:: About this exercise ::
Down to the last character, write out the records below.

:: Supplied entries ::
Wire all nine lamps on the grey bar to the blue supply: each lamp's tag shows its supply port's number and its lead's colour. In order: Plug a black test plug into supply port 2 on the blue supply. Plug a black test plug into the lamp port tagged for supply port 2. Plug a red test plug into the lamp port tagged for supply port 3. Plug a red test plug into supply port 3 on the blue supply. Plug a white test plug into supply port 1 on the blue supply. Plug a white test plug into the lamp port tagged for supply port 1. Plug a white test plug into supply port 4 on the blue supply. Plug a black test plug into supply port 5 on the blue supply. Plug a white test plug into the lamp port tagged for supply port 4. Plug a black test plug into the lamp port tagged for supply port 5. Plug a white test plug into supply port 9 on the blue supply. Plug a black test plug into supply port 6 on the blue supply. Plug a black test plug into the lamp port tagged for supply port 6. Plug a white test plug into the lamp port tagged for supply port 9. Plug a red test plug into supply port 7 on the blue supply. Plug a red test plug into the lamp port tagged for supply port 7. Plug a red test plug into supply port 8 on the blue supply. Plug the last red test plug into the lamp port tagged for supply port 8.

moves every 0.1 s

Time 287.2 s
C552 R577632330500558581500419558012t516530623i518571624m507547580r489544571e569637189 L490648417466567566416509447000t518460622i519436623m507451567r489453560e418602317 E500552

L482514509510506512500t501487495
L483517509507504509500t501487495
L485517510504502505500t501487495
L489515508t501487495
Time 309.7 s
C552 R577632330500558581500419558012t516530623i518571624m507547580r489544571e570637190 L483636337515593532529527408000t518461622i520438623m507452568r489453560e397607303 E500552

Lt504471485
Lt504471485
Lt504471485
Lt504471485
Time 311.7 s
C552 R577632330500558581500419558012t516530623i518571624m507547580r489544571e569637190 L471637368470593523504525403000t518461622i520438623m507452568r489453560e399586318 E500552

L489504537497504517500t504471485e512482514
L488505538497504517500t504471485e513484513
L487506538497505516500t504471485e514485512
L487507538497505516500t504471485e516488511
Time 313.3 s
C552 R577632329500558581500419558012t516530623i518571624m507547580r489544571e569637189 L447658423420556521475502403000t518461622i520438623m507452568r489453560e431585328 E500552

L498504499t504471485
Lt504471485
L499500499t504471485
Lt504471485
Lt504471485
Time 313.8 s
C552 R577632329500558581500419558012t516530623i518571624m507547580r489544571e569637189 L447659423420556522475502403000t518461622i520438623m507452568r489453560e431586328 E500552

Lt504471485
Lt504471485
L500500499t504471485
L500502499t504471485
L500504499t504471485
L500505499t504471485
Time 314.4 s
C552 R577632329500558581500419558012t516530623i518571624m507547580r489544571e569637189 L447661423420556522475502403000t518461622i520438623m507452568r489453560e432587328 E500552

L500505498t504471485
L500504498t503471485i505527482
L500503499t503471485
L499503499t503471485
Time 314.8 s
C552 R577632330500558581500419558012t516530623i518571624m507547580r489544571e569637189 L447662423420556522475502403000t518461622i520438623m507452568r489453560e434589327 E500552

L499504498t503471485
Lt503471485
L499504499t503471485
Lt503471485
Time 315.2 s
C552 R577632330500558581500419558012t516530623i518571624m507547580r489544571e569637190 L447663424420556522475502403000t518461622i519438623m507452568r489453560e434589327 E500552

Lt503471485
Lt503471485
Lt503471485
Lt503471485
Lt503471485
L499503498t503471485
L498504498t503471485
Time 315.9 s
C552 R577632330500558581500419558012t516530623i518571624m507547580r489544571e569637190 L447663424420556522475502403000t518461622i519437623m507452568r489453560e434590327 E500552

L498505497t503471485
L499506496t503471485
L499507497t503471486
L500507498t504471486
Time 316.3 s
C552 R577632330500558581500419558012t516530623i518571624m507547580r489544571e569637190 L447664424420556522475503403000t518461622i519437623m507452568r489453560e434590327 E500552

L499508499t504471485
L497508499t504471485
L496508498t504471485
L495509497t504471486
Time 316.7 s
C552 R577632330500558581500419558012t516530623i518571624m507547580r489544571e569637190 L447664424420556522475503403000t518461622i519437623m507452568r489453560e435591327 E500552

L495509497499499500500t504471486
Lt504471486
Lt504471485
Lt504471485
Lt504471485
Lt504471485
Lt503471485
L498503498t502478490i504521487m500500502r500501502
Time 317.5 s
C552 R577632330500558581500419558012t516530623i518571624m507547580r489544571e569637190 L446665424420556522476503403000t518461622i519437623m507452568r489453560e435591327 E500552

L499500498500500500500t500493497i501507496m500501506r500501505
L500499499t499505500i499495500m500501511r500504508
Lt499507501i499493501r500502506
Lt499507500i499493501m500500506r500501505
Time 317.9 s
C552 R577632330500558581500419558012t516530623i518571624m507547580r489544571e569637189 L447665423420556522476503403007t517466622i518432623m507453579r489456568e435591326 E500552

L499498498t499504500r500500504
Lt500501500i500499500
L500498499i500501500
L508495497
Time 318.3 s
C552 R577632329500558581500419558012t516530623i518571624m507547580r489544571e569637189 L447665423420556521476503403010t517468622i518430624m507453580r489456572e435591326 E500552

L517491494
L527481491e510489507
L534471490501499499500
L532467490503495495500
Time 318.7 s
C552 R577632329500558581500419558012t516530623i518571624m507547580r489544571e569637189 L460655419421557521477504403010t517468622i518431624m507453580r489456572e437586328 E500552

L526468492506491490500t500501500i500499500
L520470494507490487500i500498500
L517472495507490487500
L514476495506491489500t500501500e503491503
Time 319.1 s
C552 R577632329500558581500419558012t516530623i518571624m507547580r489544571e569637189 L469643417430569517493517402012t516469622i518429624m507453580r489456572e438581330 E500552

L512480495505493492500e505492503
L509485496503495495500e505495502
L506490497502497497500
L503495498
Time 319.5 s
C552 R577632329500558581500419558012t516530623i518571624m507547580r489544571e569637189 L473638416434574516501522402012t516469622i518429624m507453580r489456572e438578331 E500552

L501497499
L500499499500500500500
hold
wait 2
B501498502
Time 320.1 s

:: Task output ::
Wire all nine lamps on the grey bar to the blue supply: each lamp's tag shows its supply port's number and its lead's colour. In order: Plug a black test plug into supply port 2 on the blue supply. Plug a black test plug into the lamp port tagged for supply port 2. Plug a red test plug into the lamp port tagged for supply port 3. Plug a red test plug into supply port 3 on the blue supply. Plug a white test plug into supply port 1 on the blue supply. Plug a white test plug into the lamp port tagged for supply port 1. Plug a white test plug into supply port 4 on the blue supply. Plug a black test plug into supply port 5 on the blue supply. Plug a white test plug into the lamp port tagged for supply port 4. Plug a black test plug into the lamp port tagged for supply port 5. Plug a white test plug into supply port 9 on the blue supply. Plug a black test plug into supply port 6 on the blue supply. Plug a black test plug into the lamp port tagged for supply port 6. Plug a white test plug into the lamp port tagged for supply port 9. Plug a red test plug into supply port 7 on the blue supply. Plug a red test plug into the lamp port tagged for supply port 7. Plug a red test plug into supply port 8 on the blue supply. Plug the last red test plug into the lamp port tagged for supply port 8.

moves every 0.1 s

Time 287.2 s
C552 R577632330500558581500419558012t516530623i518571624m507547580r489544571e569637189 L490648417466567566416509447000t518460622i519436623m507451567r489453560e418602317 E500552

L482514509510506512500t501487495
L483517509507504509500t501487495
L485517510504502505500t501487495
L489515508t501487495
Time 309.7 s
C552 R577632330500558581500419558012t516530623i518571624m507547580r489544571e570637190 L483636337515593532529527408000t518461622i520438623m507452568r489453560e397607303 E500552

Lt504471485
Lt504471485
Lt504471485
Lt504471485
Time 311.7 s
C552 R577632330500558581500419558012t516530623i518571624m507547580r489544571e569637190 L471637368470593523504525403000t518461622i520438623m507452568r489453560e399586318 E500552

L489504537497504517500t504471485e512482514
L488505538497504517500t504471485e513484513
L487506538497505516500t504471485e514485512
L487507538497505516500t504471485e516488511
Time 313.3 s
C552 R577632329500558581500419558012t516530623i518571624m507547580r489544571e569637189 L447658423420556521475502403000t518461622i520438623m507452568r489453560e431585328 E500552

L498504499t504471485
Lt504471485
L499500499t504471485
Lt504471485
Lt504471485
Time 313.8 s
C552 R577632329500558581500419558012t516530623i518571624m507547580r489544571e569637189 L447659423420556522475502403000t518461622i520438623m507452568r489453560e431586328 E500552

Lt504471485
Lt504471485
L500500499t504471485
L500502499t504471485
L500504499t504471485
L500505499t504471485
Time 314.4 s
C552 R577632329500558581500419558012t516530623i518571624m507547580r489544571e569637189 L447661423420556522475502403000t518461622i520438623m507452568r489453560e432587328 E500552

L500505498t504471485
L500504498t503471485i505527482
L500503499t503471485
L499503499t503471485
Time 314.8 s
C552 R577632330500558581500419558012t516530623i518571624m507547580r489544571e569637189 L447662423420556522475502403000t518461622i520438623m507452568r489453560e434589327 E500552

L499504498t503471485
Lt503471485
L499504499t503471485
Lt503471485
Time 315.2 s
C552 R577632330500558581500419558012t516530623i518571624m507547580r489544571e569637190 L447663424420556522475502403000t518461622i519438623m507452568r489453560e434589327 E500552

Lt503471485
Lt503471485
Lt503471485
Lt503471485
Lt503471485
L499503498t503471485
L498504498t503471485
Time 315.9 s
C552 R577632330500558581500419558012t516530623i518571624m507547580r489544571e569637190 L447663424420556522475502403000t518461622i519437623m507452568r489453560e434590327 E500552

L498505497t503471485
L499506496t503471485
L499507497t503471486
L500507498t504471486
Time 316.3 s
C552 R577632330500558581500419558012t516530623i518571624m507547580r489544571e569637190 L447664424420556522475503403000t518461622i519437623m507452568r489453560e434590327 E500552

L499508499t504471485
L497508499t504471485
L496508498t504471485
L495509497t504471486
Time 316.7 s
C552 R577632330500558581500419558012t516530623i518571624m507547580r489544571e569637190 L447664424420556522475503403000t518461622i519437623m507452568r489453560e435591327 E500552

L495509497499499500500t504471486
Lt504471486
Lt504471485
Lt504471485
Lt504471485
Lt504471485
Lt503471485
L498503498t502478490i504521487m500500502r500501502
Time 317.5 s
C552 R577632330500558581500419558012t516530623i518571624m507547580r489544571e569637190 L446665424420556522476503403000t518461622i519437623m507452568r489453560e435591327 E500552

L499500498500500500500t500493497i501507496m500501506r500501505
L500499499t499505500i499495500m500501511r500504508
Lt499507501i499493501r500502506
Lt499507500i499493501m500500506r500501505
Time 317.9 s
C552 R577632330500558581500419558012t516530623i518571624m507547580r489544571e569637189 L447665423420556522476503403007t517466622i518432623m507453579r489456568e435591326 E500552

L499498498t499504500r500500504
Lt500501500i500499500
L500498499i500501500
L508495497
Time 318.3 s
C552 R577632329500558581500419558012t516530623i518571624m507547580r489544571e569637189 L447665423420556521476503403010t517468622i518430624m507453580r489456572e435591326 E500552

L517491494
L527481491e510489507
L534471490501499499500
L532467490503495495500
Time 318.7 s
C552 R577632329500558581500419558012t516530623i518571624m507547580r489544571e569637189 L460655419421557521477504403010t517468622i518431624m507453580r489456572e437586328 E500552

L526468492506491490500t500501500i500499500
L520470494507490487500i500498500
L517472495507490487500
L514476495506491489500t500501500e503491503
Time 319.1 s
C552 R577632329500558581500419558012t516530623i518571624m507547580r489544571e569637189 L469643417430569517493517402012t516469622i518429624m507453580r489456572e438581330 E500552

L512480495505493492500e505492503
L509485496503495495500e505495502
L506490497502497497500
L503495498
Time 319.5 s
C552 R577632329500558581500419558012t516530623i518571624m507547580r489544571e569637189 L473638416434574516501522402012t516469622i518429624m507453580r489456572e438578331 E500552

L501497499
L500499499500500500500
hold
wait 2
B501498502
Time 320.1 s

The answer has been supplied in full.